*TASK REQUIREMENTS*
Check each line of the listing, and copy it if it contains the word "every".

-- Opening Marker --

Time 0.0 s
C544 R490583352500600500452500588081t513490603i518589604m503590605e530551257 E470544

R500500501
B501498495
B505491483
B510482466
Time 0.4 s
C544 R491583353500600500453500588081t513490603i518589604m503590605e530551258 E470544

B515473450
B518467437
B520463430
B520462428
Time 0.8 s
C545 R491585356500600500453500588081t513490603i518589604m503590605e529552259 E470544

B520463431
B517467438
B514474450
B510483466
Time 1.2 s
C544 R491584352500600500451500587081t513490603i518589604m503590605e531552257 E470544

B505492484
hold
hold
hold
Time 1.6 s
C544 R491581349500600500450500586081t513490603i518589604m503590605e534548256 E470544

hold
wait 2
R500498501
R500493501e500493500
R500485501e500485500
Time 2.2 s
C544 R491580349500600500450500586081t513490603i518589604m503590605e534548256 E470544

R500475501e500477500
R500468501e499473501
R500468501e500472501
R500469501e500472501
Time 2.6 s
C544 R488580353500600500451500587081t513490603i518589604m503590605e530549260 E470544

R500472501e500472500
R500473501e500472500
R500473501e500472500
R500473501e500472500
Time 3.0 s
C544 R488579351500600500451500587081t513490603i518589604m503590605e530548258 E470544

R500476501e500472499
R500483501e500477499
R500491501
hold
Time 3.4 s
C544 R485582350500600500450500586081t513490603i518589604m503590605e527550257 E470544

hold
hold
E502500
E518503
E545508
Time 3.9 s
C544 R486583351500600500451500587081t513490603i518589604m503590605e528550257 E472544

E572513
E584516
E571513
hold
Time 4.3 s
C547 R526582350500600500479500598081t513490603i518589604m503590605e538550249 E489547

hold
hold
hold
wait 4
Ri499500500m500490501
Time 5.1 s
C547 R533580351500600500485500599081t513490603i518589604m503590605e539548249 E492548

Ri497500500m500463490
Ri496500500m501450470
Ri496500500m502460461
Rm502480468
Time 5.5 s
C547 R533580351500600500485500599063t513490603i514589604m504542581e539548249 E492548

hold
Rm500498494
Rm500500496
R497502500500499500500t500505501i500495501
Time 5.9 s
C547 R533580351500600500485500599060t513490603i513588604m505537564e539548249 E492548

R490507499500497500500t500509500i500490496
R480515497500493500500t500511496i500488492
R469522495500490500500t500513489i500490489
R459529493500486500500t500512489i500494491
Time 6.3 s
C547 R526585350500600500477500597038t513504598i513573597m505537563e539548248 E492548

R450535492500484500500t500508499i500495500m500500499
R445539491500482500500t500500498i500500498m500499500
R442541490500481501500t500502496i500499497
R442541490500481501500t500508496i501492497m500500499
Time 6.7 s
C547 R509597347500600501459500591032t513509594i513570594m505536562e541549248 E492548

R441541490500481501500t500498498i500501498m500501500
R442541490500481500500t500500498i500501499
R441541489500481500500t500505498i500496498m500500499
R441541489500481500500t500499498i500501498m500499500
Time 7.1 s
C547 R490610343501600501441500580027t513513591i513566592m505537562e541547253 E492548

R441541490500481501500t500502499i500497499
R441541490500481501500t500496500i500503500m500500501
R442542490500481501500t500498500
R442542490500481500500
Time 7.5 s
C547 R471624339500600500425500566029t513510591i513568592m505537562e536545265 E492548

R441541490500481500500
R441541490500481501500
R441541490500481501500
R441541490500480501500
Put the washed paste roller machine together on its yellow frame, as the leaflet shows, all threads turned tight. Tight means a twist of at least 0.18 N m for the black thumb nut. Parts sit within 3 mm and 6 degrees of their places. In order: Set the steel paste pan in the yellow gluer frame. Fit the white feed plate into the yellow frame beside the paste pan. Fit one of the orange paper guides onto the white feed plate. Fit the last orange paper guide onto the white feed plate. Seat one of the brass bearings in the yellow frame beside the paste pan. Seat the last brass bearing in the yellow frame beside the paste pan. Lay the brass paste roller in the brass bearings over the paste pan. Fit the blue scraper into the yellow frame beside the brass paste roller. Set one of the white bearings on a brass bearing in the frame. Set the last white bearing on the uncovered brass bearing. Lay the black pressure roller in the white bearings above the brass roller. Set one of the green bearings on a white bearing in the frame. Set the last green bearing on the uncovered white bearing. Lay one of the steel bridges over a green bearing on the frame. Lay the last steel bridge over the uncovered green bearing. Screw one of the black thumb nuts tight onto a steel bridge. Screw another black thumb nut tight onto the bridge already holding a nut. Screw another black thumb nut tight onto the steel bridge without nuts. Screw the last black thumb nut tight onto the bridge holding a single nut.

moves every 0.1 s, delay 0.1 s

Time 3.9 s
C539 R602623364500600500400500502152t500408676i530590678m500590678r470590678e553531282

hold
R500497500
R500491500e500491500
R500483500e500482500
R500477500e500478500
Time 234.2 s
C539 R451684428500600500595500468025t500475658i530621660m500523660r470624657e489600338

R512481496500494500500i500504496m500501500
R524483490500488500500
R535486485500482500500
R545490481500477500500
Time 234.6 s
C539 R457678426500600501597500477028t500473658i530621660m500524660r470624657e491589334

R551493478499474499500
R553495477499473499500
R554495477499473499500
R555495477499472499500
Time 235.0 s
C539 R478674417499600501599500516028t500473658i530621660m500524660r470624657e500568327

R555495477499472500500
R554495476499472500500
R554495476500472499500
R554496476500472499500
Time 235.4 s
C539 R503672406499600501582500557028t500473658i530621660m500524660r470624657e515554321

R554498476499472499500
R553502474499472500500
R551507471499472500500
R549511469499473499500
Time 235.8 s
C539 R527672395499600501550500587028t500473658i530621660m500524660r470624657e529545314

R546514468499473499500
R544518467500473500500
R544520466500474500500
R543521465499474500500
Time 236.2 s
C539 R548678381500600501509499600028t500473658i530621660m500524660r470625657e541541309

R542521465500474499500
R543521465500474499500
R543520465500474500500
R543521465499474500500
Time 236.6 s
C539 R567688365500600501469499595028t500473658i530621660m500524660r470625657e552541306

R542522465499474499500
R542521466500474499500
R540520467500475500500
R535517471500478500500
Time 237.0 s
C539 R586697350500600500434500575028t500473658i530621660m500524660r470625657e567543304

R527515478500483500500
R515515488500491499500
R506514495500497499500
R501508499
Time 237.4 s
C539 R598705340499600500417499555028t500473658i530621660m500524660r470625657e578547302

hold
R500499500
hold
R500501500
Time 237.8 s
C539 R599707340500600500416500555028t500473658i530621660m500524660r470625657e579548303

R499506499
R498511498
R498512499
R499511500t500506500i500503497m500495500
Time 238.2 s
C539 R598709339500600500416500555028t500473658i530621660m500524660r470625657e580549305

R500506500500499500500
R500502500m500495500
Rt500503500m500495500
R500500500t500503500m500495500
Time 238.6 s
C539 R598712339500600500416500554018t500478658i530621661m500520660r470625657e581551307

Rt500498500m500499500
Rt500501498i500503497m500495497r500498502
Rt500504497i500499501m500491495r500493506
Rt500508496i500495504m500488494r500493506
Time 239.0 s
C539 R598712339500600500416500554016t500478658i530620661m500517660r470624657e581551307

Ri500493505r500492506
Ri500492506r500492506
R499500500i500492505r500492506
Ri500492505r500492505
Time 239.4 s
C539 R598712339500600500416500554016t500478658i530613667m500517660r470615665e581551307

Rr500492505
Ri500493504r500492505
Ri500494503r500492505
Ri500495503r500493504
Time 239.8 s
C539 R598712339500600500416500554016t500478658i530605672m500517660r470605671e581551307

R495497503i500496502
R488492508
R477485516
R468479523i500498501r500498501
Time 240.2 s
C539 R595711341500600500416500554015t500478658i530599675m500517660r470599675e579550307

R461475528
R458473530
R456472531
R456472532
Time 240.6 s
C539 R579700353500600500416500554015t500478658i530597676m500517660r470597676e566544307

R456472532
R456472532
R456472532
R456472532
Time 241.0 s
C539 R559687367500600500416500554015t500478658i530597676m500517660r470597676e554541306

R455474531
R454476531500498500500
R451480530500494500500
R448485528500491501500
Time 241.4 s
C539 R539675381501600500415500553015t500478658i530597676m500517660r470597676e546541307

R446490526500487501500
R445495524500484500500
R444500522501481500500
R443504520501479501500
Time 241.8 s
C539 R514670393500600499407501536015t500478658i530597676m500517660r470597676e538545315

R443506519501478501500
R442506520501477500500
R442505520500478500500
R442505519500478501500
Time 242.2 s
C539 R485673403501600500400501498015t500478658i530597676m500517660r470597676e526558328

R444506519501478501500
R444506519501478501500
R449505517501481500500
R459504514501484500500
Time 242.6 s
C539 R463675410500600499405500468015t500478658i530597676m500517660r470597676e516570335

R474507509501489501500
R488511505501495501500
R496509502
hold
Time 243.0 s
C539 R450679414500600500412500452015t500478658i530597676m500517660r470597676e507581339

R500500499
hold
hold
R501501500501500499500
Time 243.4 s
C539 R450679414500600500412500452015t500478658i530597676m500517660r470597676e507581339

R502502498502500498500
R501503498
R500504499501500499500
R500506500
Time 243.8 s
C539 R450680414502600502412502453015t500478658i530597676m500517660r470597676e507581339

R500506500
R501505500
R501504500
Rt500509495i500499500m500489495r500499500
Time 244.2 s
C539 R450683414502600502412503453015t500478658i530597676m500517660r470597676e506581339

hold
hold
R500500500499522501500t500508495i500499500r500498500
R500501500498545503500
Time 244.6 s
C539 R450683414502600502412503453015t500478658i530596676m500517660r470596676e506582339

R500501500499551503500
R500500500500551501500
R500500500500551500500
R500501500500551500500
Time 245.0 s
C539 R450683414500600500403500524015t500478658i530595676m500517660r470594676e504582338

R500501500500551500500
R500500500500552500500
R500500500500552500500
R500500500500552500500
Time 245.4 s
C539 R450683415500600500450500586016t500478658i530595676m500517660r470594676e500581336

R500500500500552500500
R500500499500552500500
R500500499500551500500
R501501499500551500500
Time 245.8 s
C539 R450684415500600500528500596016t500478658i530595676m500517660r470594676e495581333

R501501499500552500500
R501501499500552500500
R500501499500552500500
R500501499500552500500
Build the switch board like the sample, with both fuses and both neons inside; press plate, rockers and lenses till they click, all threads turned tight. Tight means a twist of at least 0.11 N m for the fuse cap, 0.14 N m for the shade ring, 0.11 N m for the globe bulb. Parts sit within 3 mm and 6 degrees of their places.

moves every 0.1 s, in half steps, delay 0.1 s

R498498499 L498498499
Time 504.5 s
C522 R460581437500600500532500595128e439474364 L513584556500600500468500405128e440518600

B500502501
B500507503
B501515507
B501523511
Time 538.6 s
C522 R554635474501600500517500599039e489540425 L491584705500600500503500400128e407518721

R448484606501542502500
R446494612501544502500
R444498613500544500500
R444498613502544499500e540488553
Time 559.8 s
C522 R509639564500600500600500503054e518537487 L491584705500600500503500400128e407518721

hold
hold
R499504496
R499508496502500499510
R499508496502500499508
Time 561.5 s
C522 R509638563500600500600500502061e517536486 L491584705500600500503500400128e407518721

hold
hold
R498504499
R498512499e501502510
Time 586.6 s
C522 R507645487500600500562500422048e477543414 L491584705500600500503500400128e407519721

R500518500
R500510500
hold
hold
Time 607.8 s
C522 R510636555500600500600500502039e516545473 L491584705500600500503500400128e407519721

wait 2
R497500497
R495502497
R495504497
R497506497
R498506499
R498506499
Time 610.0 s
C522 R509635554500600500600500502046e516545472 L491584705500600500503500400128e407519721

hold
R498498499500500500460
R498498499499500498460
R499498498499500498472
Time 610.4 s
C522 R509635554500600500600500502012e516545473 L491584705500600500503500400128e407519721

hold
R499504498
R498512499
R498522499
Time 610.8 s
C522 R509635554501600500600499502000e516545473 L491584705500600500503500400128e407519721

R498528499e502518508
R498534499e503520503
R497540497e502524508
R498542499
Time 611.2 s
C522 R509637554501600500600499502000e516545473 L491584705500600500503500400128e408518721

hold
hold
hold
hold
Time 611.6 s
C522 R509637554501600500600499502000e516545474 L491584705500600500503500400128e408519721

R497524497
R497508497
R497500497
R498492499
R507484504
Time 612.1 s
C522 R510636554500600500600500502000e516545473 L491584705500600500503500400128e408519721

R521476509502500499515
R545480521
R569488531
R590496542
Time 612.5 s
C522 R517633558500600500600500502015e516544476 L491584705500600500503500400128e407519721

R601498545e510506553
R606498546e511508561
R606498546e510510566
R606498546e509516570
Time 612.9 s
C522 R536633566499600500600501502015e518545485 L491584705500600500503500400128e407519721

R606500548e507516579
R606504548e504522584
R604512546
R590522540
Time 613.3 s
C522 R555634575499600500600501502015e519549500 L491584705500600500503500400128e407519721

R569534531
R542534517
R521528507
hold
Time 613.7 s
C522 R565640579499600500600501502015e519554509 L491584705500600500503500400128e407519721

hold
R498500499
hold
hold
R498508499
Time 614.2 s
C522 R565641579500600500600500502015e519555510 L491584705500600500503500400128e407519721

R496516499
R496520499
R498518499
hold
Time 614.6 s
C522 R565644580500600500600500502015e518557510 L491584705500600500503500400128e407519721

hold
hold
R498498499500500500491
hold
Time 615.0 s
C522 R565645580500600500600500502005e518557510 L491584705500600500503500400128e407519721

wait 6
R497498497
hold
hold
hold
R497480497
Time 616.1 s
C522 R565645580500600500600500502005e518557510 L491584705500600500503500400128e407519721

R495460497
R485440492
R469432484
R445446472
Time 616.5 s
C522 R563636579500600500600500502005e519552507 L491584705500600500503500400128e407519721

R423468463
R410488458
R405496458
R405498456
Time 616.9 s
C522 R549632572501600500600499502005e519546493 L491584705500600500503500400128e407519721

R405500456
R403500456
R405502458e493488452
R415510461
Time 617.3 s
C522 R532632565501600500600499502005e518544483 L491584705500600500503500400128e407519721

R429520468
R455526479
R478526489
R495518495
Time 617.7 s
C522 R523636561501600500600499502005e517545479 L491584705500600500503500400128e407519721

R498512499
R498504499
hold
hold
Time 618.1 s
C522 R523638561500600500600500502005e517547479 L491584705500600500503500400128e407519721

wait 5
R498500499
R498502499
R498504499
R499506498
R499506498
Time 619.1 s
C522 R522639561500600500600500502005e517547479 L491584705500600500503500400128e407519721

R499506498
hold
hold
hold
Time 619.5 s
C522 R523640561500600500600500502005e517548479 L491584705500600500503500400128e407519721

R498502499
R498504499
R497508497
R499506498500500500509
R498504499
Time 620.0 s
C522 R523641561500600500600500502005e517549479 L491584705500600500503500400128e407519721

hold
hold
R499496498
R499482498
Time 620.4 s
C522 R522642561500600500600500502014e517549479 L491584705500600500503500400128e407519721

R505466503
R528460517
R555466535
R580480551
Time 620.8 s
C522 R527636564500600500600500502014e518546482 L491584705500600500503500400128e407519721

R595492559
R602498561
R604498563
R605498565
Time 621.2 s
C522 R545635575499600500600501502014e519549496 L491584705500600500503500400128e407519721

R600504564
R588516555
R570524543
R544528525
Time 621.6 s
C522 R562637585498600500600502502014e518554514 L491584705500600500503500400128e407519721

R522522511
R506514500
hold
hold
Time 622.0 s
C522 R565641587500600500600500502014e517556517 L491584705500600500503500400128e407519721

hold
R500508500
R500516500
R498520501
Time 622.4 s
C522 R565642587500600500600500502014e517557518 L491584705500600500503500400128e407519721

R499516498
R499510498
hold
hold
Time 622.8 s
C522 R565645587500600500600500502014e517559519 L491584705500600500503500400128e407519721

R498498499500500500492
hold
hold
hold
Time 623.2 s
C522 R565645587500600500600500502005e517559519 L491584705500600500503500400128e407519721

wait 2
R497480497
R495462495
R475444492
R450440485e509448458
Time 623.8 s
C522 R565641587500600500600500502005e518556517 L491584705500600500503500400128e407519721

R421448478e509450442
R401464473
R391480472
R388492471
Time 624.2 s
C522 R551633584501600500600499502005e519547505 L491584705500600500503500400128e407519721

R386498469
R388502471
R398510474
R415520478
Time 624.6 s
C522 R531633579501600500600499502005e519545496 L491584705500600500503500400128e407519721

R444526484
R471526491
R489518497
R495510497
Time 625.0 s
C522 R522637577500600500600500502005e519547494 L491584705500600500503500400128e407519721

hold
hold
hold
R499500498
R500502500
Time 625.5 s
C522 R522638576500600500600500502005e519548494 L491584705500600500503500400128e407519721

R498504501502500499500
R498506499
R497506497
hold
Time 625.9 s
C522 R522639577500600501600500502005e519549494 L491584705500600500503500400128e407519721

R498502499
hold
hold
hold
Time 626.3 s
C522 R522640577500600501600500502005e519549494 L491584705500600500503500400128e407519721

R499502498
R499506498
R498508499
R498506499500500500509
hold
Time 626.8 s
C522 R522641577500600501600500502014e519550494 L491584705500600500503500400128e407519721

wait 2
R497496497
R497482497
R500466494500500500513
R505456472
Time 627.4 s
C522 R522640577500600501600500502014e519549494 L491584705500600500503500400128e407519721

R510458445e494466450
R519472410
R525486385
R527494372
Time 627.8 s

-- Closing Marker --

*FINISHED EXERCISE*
moves every 0.1 s, delay 0.1 s
moves every 0.1 s, in half steps, delay 0.1 s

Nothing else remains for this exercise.